[llvm-branch-commits] [llvm] [AMDGPU] DS loop wait relaxation -- more test cases and improvements … (PR #171952)

Fri Dec 12 03:03:11 PST 2025

================
@@ -2789,6 +2806,42 @@ void SIInsertWaitcnts::analyzeSingleBBLoopDSLoads(MachineLoop *ML) {
     if (!AfterLastBarrier)
       continue;
 
+    // Check for instructions that write to LDS through DMA (global_load_lds,
+    // etc). These write to LDS but aren't DS instructions.
+    // Bail out if any appear after the barrier.

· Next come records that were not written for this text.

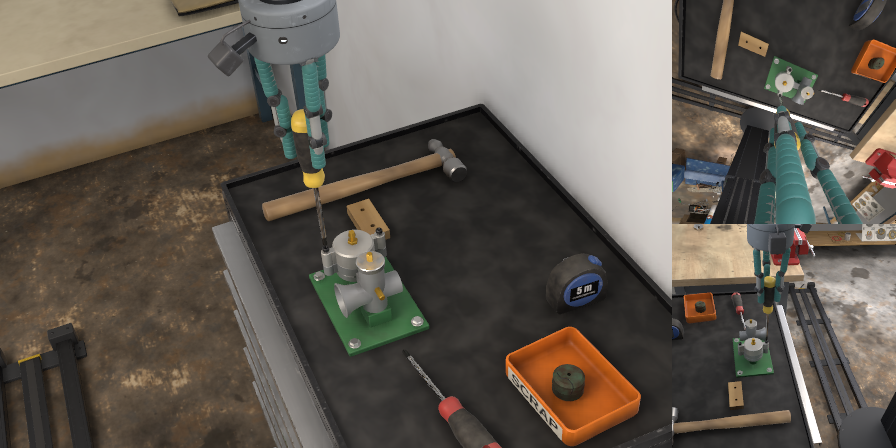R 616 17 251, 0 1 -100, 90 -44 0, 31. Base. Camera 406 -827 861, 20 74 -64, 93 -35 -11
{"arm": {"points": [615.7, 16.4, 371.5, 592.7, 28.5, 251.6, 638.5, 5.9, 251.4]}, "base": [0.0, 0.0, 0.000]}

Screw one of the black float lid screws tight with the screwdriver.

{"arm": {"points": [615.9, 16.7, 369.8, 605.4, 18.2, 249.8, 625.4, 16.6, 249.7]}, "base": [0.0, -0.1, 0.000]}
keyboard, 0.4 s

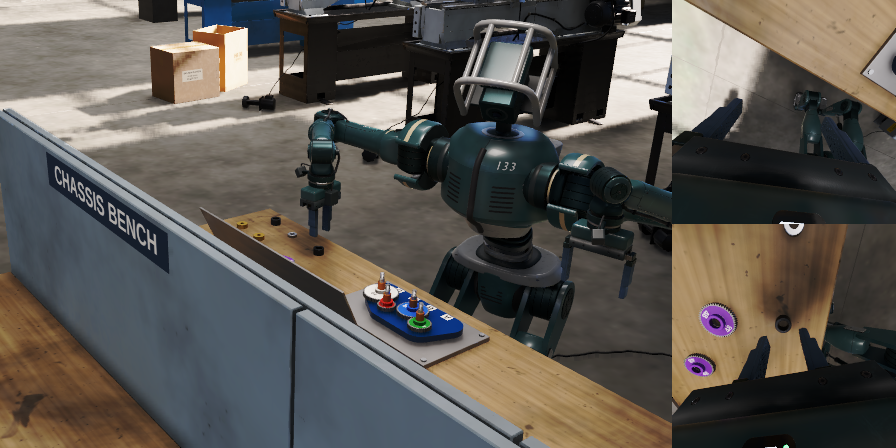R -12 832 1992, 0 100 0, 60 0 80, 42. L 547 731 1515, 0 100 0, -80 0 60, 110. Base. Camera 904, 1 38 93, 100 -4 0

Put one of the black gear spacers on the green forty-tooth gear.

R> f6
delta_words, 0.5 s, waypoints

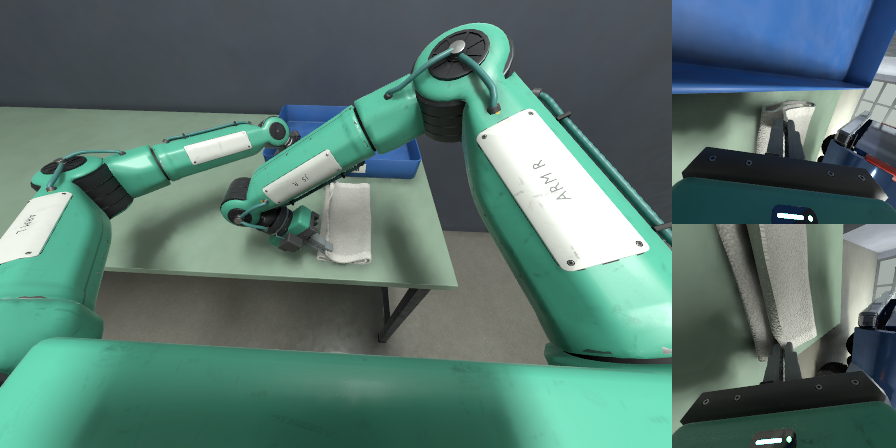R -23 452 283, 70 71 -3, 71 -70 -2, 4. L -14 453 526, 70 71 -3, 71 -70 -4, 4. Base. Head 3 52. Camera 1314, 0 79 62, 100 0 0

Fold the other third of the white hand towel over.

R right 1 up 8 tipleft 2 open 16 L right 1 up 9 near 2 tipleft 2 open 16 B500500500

+    if (SIInstrInfo::mayWriteLDSThroughDMA(MI)) {
+      LLVM_DEBUG(
+          dbgs() << "Loop DS Wait Opt: LDS DMA write after last barrier, "
+                 << "skipping\n");
+      Info.Valid = false;
+      return;
+    }
+
+    // Check for tensor_load_to_lds instructions (MIMG, not caught by above)

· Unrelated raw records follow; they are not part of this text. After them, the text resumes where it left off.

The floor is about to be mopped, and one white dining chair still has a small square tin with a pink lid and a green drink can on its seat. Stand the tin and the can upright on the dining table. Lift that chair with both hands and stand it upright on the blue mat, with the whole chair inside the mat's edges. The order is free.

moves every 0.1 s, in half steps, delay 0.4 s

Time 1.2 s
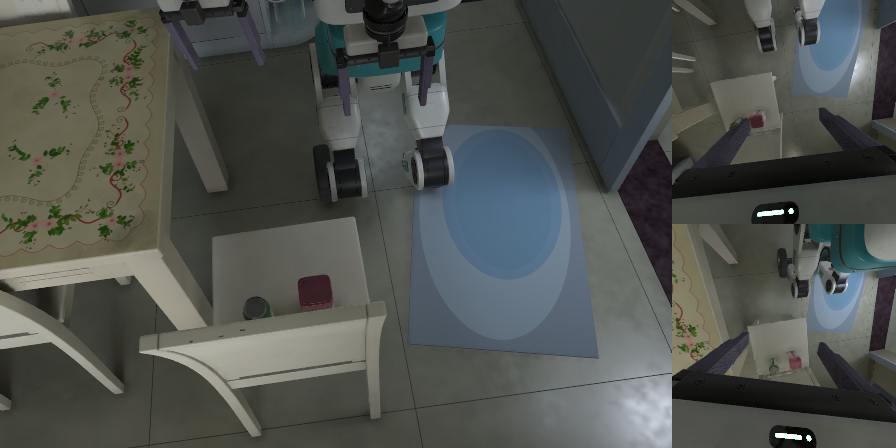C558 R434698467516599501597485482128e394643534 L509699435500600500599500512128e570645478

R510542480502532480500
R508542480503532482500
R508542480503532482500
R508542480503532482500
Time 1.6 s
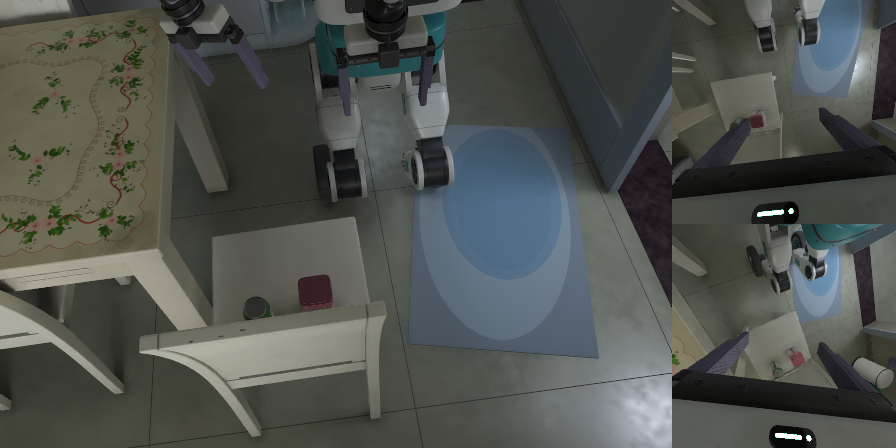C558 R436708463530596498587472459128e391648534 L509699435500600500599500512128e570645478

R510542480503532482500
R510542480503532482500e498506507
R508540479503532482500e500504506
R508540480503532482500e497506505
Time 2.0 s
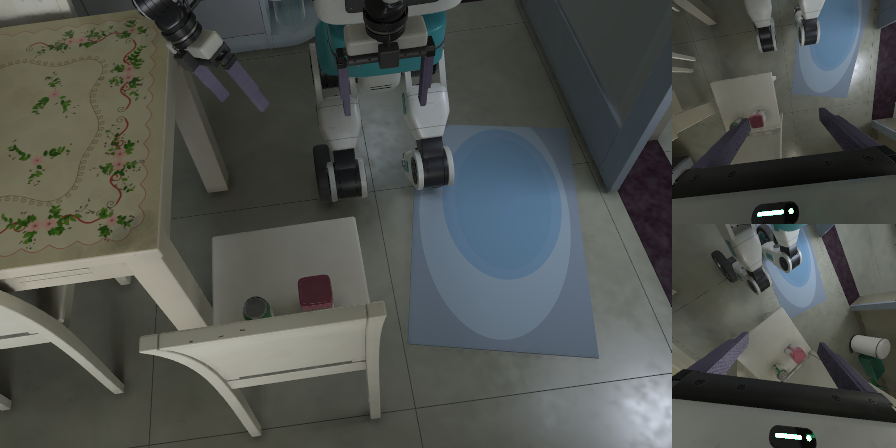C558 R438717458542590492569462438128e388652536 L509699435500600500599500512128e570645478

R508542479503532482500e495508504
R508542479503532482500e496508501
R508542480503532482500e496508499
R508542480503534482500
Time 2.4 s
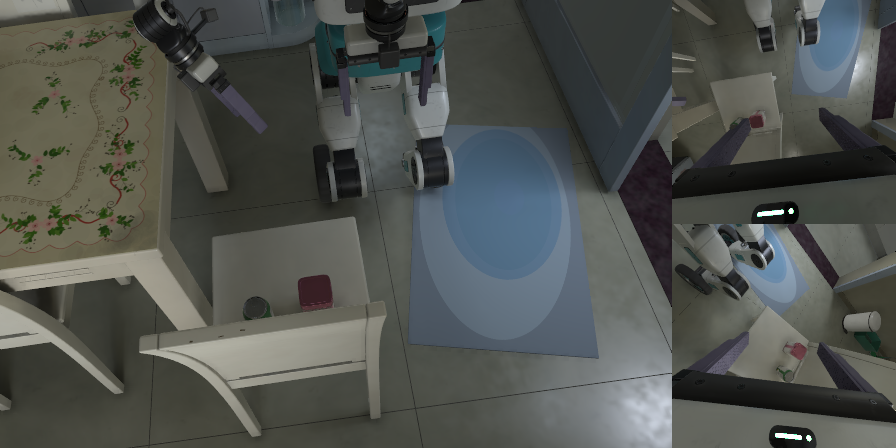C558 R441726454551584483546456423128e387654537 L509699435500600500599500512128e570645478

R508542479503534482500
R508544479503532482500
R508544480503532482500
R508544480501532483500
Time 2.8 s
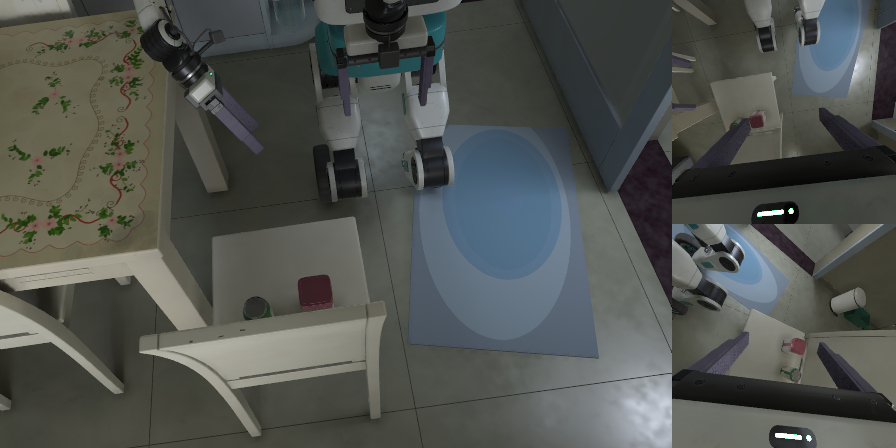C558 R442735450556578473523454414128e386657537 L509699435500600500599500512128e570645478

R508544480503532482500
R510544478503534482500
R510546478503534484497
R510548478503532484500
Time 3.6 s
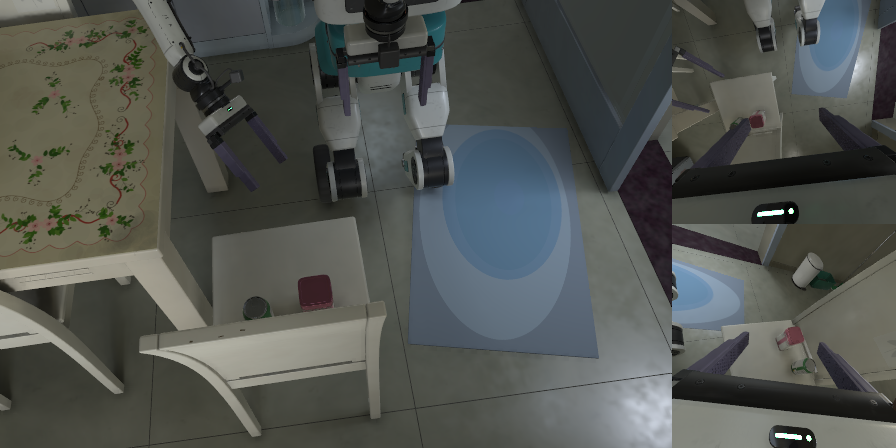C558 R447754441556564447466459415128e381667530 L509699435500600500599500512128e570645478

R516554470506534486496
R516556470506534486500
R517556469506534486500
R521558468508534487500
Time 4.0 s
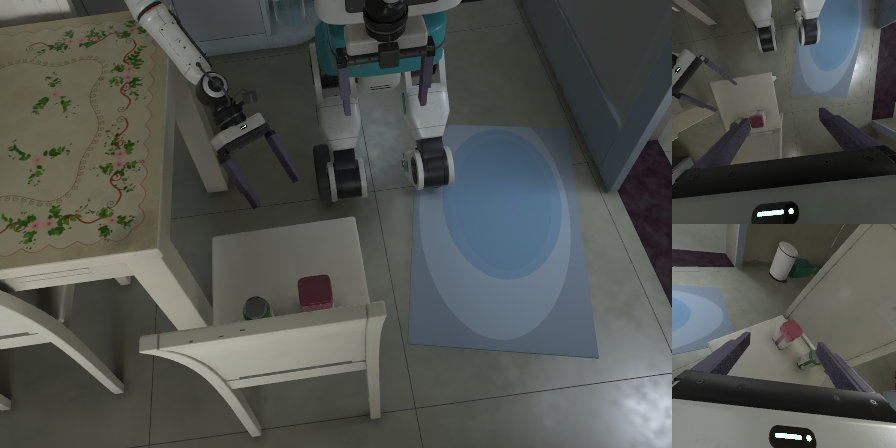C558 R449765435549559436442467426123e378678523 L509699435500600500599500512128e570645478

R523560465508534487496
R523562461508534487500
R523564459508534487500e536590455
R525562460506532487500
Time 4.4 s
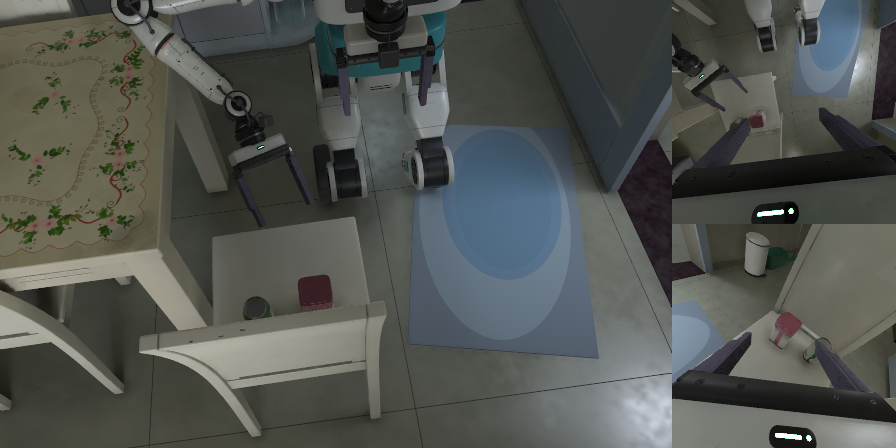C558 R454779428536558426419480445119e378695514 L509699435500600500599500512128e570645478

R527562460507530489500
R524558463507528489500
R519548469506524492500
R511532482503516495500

+    if (MI.getOpcode() == AMDGPU::TENSOR_LOAD_TO_LDS ||
+        MI.getOpcode() == AMDGPU::TENSOR_LOAD_TO_LDS_D2) {
+      LLVM_DEBUG(dbgs() << "Loop DS Wait Opt: tensor_load_to_lds after last "
+                        << "barrier, skipping\n");
+      Info.Valid = false;
+      return;
+    }
+
+    // Check if this instruction uses or overwrites any tracked DS load
+    // destination. If so, baseline will have inserted a wait that flushes
+    // all loads up to that position (since DS loads complete in order).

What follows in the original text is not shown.